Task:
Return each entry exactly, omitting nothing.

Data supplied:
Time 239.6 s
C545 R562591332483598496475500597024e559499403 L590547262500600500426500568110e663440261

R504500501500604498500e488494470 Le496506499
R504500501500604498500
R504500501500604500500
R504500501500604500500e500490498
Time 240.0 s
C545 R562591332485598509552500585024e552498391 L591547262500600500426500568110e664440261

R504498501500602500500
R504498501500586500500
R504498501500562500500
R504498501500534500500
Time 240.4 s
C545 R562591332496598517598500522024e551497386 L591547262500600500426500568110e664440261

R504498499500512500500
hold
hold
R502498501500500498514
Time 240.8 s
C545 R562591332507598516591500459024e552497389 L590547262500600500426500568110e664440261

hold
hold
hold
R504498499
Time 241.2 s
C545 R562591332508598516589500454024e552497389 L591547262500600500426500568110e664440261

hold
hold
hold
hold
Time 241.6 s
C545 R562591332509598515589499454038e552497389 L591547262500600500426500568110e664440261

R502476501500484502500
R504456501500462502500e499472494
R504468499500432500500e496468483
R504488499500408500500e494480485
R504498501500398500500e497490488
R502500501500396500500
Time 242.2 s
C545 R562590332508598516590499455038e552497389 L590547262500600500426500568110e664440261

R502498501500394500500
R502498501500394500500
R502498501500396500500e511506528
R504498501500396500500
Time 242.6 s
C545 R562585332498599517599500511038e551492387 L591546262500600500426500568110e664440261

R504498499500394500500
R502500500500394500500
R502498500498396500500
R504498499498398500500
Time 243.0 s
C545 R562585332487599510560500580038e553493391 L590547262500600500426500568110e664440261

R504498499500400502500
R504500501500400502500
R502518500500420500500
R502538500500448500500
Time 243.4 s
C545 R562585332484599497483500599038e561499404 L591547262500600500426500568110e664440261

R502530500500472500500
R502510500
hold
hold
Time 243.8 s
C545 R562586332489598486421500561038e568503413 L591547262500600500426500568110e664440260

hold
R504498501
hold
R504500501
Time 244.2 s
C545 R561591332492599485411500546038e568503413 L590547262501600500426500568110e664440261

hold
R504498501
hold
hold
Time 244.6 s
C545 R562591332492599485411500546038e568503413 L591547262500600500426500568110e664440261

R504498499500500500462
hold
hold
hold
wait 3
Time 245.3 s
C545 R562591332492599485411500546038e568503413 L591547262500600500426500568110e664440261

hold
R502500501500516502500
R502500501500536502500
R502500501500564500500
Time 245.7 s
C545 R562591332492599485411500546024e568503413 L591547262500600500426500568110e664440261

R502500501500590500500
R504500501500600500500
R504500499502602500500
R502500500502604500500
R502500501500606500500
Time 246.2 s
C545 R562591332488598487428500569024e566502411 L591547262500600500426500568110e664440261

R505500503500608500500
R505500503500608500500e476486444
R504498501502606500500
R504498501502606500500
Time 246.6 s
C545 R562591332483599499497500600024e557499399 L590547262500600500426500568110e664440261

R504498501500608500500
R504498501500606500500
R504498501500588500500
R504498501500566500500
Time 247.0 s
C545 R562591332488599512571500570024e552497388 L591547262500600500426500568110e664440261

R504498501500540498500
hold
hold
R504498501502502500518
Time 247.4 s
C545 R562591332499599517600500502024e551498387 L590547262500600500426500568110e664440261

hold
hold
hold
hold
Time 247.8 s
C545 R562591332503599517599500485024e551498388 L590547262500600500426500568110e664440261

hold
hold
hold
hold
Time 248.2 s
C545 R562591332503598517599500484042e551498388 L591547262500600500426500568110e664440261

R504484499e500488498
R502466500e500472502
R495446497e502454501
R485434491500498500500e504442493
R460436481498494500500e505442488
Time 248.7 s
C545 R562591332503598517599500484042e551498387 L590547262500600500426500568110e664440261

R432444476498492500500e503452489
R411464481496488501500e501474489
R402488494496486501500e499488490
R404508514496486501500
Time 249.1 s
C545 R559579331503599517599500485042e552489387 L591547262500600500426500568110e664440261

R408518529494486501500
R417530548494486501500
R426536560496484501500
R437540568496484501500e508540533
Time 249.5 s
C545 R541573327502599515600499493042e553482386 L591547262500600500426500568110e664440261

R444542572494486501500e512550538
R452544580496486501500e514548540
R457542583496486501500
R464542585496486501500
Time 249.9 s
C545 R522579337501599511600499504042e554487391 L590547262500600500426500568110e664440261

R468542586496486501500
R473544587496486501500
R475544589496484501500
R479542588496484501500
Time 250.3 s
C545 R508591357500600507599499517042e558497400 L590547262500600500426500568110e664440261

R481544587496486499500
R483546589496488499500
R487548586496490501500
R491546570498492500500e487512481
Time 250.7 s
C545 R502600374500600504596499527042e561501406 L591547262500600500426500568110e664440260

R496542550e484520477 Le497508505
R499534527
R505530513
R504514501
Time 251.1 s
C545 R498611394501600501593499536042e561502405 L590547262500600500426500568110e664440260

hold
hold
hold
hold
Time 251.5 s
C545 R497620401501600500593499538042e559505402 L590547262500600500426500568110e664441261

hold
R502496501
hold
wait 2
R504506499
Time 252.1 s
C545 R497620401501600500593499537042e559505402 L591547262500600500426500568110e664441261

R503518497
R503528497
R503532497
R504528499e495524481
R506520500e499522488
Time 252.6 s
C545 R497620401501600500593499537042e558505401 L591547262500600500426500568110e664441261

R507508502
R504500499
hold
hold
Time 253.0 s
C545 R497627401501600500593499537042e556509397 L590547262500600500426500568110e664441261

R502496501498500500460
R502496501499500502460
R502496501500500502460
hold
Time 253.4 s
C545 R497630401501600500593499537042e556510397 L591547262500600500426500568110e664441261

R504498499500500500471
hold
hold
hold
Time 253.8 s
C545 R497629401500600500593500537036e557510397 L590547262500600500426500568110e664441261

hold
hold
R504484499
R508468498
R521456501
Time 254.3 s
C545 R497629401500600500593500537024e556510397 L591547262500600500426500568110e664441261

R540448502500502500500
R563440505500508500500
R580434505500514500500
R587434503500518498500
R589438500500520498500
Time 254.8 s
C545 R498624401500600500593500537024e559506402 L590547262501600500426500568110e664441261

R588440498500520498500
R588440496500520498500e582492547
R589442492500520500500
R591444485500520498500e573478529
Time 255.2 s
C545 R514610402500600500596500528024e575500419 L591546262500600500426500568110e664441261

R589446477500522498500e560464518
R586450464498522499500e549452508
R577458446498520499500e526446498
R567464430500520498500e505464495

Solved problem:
Time 239.6 s
C545 R562591332483598496475500597024e559499403 L590547262500600500426500568110e663440261

R504500501500604498500e488494470 Le496506499
R504500501500604498500
R504500501500604500500
R504500501500604500500e500490498
Time 240.0 s
C545 R562591332485598509552500585024e552498391 L591547262500600500426500568110e664440261

R504498501500602500500
R504498501500586500500
R504498501500562500500
R504498501500534500500
Time 240.4 s
C545 R562591332496598517598500522024e551497386 L591547262500600500426500568110e664440261

R504498499500512500500
hold
hold
R502498501500500498514
Time 240.8 s
C545 R562591332507598516591500459024e552497389 L590547262500600500426500568110e664440261

hold
hold
hold
R504498499
Time 241.2 s
C545 R562591332508598516589500454024e552497389 L591547262500600500426500568110e664440261

hold
hold
hold
hold
Time 241.6 s
C545 R562591332509598515589499454038e552497389 L591547262500600500426500568110e664440261

R502476501500484502500
R504456501500462502500e499472494
R504468499500432500500e496468483
R504488499500408500500e494480485
R504498501500398500500e497490488
R502500501500396500500
Time 242.2 s
C545 R562590332508598516590499455038e552497389 L590547262500600500426500568110e664440261

R502498501500394500500
R502498501500394500500
R502498501500396500500e511506528
R504498501500396500500
Time 242.6 s
C545 R562585332498599517599500511038e551492387 L591546262500600500426500568110e664440261

R504498499500394500500
R502500500500394500500
R502498500498396500500
R504498499498398500500
Time 243.0 s
C545 R562585332487599510560500580038e553493391 L590547262500600500426500568110e664440261

R504498499500400502500
R504500501500400502500
R502518500500420500500
R502538500500448500500
Time 243.4 s
C545 R562585332484599497483500599038e561499404 L591547262500600500426500568110e664440261

R502530500500472500500
R502510500
hold
hold
Time 243.8 s
C545 R562586332489598486421500561038e568503413 L591547262500600500426500568110e664440260

hold
R504498501
hold
R504500501
Time 244.2 s
C545 R561591332492599485411500546038e568503413 L590547262501600500426500568110e664440261

hold
R504498501
hold
hold
Time 244.6 s
C545 R562591332492599485411500546038e568503413 L591547262500600500426500568110e664440261

R504498499500500500462
hold
hold
hold
wait 3
Time 245.3 s
C545 R562591332492599485411500546038e568503413 L591547262500600500426500568110e664440261

hold
R502500501500516502500
R502500501500536502500
R502500501500564500500
Time 245.7 s
C545 R562591332492599485411500546024e568503413 L591547262500600500426500568110e664440261

R502500501500590500500
R504500501500600500500
R504500499502602500500
R502500500502604500500
R502500501500606500500
Time 246.2 s
C545 R562591332488598487428500569024e566502411 L591547262500600500426500568110e664440261

R505500503500608500500
R505500503500608500500e476486444
R504498501502606500500
R504498501502606500500
Time 246.6 s
C545 R562591332483599499497500600024e557499399 L590547262500600500426500568110e664440261

R504498501500608500500
R504498501500606500500
R504498501500588500500
R504498501500566500500
Time 247.0 s
C545 R562591332488599512571500570024e552497388 L591547262500600500426500568110e664440261

R504498501500540498500
hold
hold
R504498501502502500518
Time 247.4 s
C545 R562591332499599517600500502024e551498387 L590547262500600500426500568110e664440261

hold
hold
hold
hold
Time 247.8 s
C545 R562591332503599517599500485024e551498388 L590547262500600500426500568110e664440261

hold
hold
hold
hold
Time 248.2 s
C545 R562591332503598517599500484042e551498388 L591547262500600500426500568110e664440261

R504484499e500488498
R502466500e500472502
R495446497e502454501
R485434491500498500500e504442493
R460436481498494500500e505442488
Time 248.7 s
C545 R562591332503598517599500484042e551498387 L590547262500600500426500568110e664440261

R432444476498492500500e503452489
R411464481496488501500e501474489
R402488494496486501500e499488490
R404508514496486501500
Time 249.1 s
C545 R559579331503599517599500485042e552489387 L591547262500600500426500568110e664440261

R408518529494486501500
R417530548494486501500
R426536560496484501500
R437540568496484501500e508540533
Time 249.5 s
C545 R541573327502599515600499493042e553482386 L591547262500600500426500568110e664440261

R444542572494486501500e512550538
R452544580496486501500e514548540
R457542583496486501500
R464542585496486501500
Time 249.9 s
C545 R522579337501599511600499504042e554487391 L590547262500600500426500568110e664440261

R468542586496486501500
R473544587496486501500
R475544589496484501500
R479542588496484501500
Time 250.3 s
C545 R508591357500600507599499517042e558497400 L590547262500600500426500568110e664440261

R481544587496486499500
R483546589496488499500
R487548586496490501500
R491546570498492500500e487512481
Time 250.7 s
C545 R502600374500600504596499527042e561501406 L591547262500600500426500568110e664440260

R496542550e484520477 Le497508505
R499534527
R505530513
R504514501
Time 251.1 s
C545 R498611394501600501593499536042e561502405 L590547262500600500426500568110e664440260

hold
hold
hold
hold
Time 251.5 s
C545 R497620401501600500593499538042e559505402 L590547262500600500426500568110e664441261

hold
R502496501
hold
wait 2
R504506499
Time 252.1 s
C545 R497620401501600500593499537042e559505402 L591547262500600500426500568110e664441261

R503518497
R503528497
R503532497
R504528499e495524481
R506520500e499522488
Time 252.6 s
C545 R497620401501600500593499537042e558505401 L591547262500600500426500568110e664441261

R507508502
R504500499
hold
hold
Time 253.0 s
C545 R497627401501600500593499537042e556509397 L590547262500600500426500568110e664441261

R502496501498500500460
R502496501499500502460
R502496501500500502460
hold
Time 253.4 s
C545 R497630401501600500593499537042e556510397 L591547262500600500426500568110e664441261

R504498499500500500471
hold
hold
hold
Time 253.8 s
C545 R497629401500600500593500537036e557510397 L590547262500600500426500568110e664441261

hold
hold
R504484499
R508468498
R521456501
Time 254.3 s
C545 R497629401500600500593500537024e556510397 L591547262500600500426500568110e664441261

R540448502500502500500
R563440505500508500500
R580434505500514500500
R587434503500518498500
R589438500500520498500
Time 254.8 s
C545 R498624401500600500593500537024e559506402 L590547262501600500426500568110e664441261

R588440498500520498500
R588440496500520498500e582492547
R589442492500520500500
R591444485500520498500e573478529
Time 255.2 s
C545 R514610402500600500596500528024e575500419 L591546262500600500426500568110e664441261

R589446477500522498500e560464518
R586450464498522499500e549452508
R577458446498520499500e526446498
R567464430500520498500e505464495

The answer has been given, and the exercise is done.